Pratt Henderlin was a heavy-set man with grizzled eyebrows like little cupolas, an oversized jaw and a mole on the left side of his fleshy nose. The domineering, fighting face had often been pictured in the newspapers.

He was almost as wealthy as Singer, being head of the Henderlin Holding Corp. that owned about a third of the nation’s oil fields and the pick of the coal mines.

Henderlin was not in a garden, at a distance, when catastrophe hit his place!

The coal and oil baron lived in a large apartment building that was one of his many real estate holdings, and atop which was his penthouse. That is, he lived there till the evening of the day Singer’s home went up in smoke. At that time, early, because he was tired from an extra-heavy day at the office, the rich man unfortunately decided to take a relaxing bath before going to bed at half-past nine.

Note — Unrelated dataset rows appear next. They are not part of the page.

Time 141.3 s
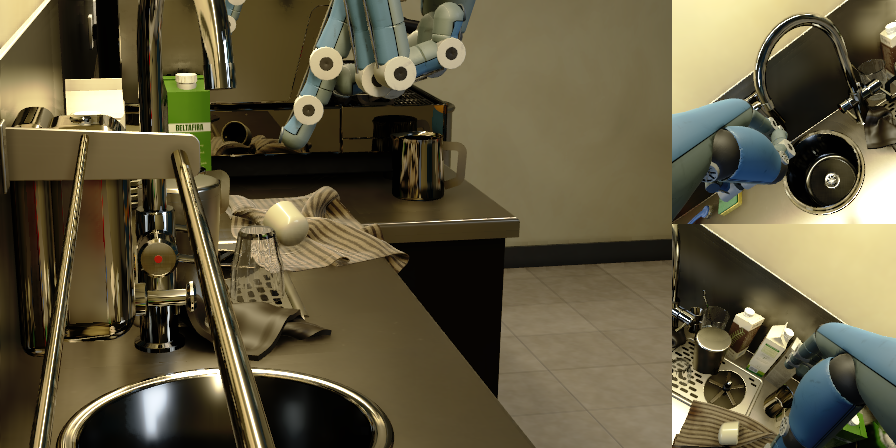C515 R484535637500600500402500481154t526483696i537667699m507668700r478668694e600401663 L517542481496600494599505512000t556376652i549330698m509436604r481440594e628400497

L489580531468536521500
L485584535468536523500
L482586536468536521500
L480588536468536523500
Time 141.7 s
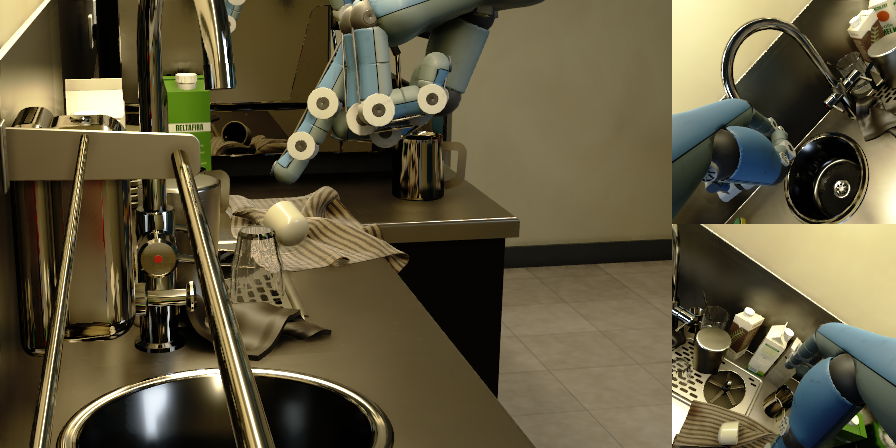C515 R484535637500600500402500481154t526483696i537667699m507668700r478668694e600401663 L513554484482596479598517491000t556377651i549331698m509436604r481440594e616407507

That was his last known act. The next thing to occur was a soft but frightening roar, a sheet of white flame! Half the penthouse was blown off the roof and most of the floor beneath destroyed.

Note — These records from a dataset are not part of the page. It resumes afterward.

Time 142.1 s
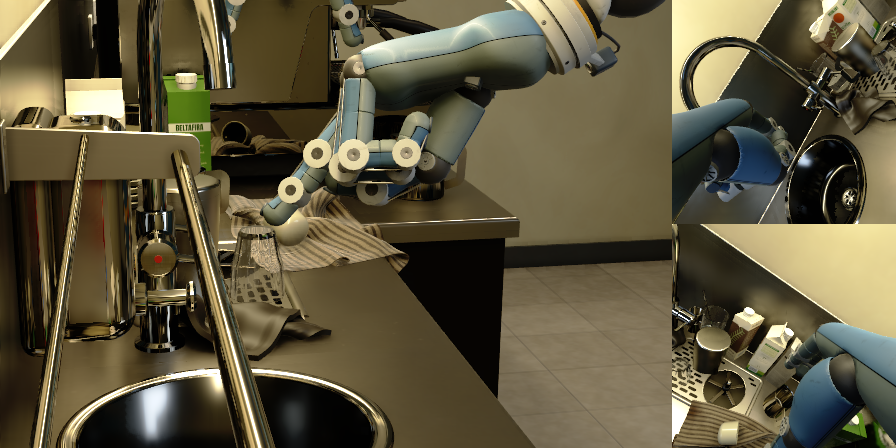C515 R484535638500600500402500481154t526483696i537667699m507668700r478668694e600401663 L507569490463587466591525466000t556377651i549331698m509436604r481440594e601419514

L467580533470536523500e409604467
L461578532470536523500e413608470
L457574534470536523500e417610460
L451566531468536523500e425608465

Roar and flame came from the bathroom into which Henderlin had gone to relax.

They extinguished the fire pretty fast, but that didn’t enable them to collect any of Henderlin. There just was no trace of the magnate at all among the heaps of debris, in which it seemed all the cops in the word scurried around.

All the cops in the world. And The Avenger.

Many people could be found who would swear that the man with the pale, deadly eyes and the white, still face was the more to be feared!

The whole rooftop was a mess, of course. But the thing most terrifically battered and burst was Henderlin’s bathtub. It was as if that had been the focal point of the whole thing.

If the tub had been filled with high-test gasoline, for instance, the result would have been much the same.

Benson went up to Henderlin’s valet. In this case, the results of the Singer affair had been reversed. There, the master had lived, and the servants died. Here, Henderlin’s quarters had demolished, including the room in which his wife had been sitting, while the servants’ part of the penthouse remained intact.

Henderlin’s man was shivering as if with a chill, and was being kept from collapsing by a hypodermic shot given now and then by the medical examiner. But he managed to talk fairly coherently with Benson.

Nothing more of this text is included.